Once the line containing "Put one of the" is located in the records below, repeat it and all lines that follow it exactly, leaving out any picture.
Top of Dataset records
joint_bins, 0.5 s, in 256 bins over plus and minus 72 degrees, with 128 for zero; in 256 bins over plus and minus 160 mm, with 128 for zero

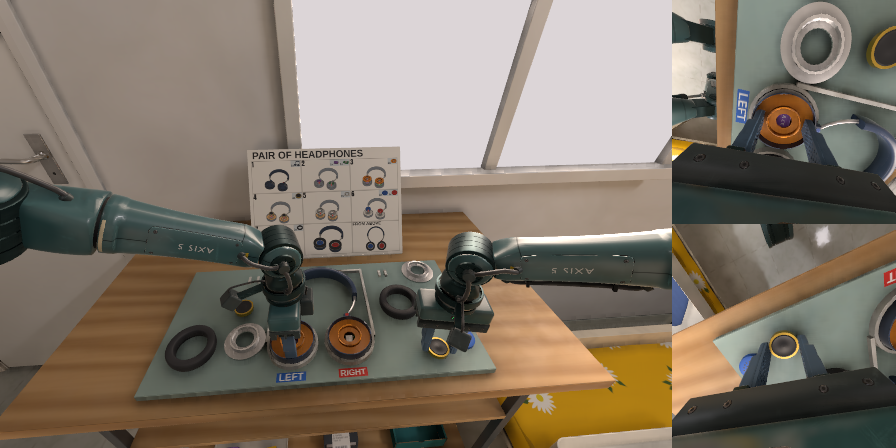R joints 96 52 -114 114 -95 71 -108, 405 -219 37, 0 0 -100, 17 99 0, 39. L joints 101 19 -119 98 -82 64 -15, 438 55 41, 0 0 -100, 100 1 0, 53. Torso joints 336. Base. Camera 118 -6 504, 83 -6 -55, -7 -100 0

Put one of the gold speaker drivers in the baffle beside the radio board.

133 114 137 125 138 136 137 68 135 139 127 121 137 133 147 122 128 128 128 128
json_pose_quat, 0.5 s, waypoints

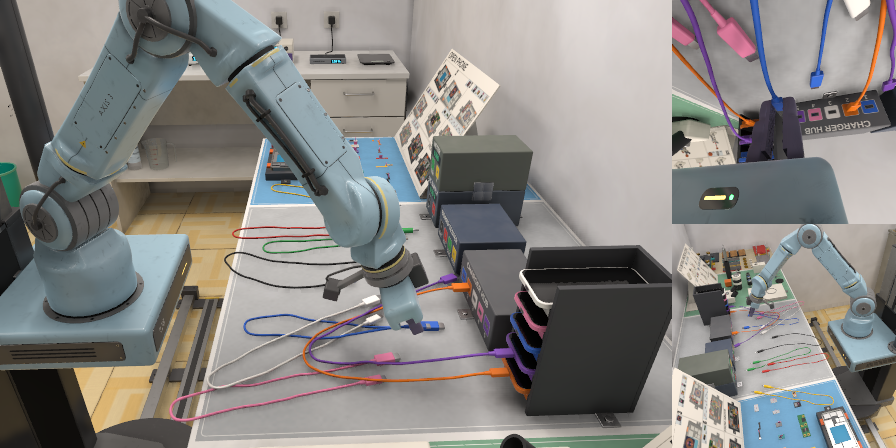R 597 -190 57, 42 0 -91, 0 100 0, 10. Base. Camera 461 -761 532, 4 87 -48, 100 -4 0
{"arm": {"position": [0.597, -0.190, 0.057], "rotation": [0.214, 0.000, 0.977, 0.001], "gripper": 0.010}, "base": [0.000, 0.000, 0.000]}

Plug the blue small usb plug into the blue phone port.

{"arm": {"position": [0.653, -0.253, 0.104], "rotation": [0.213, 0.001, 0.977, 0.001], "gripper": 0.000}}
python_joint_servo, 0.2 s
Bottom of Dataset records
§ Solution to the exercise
Put one of the gold speaker drivers in the baffle beside the radio board.

133 114 137 125 138 136 137 68 135 139 127 121 137 133 147 122 128 128 128 128
json_pose_quat, 0.5 s, waypoints

R 597 -190 57, 42 0 -91, 0 100 0, 10. Base. Camera 461 -761 532, 4 87 -48, 100 -4 0
{"arm": {"position": [0.597, -0.190, 0.057], "rotation": [0.214, 0.000, 0.977, 0.001], "gripper": 0.010}, "base": [0.000, 0.000, 0.000]}

Plug the blue small usb plug into the blue phone port.

{"arm": {"position": [0.653, -0.253, 0.104], "rotation": [0.213, 0.001, 0.977, 0.001], "gripper": 0.000}}
python_joint_servo, 0.2 s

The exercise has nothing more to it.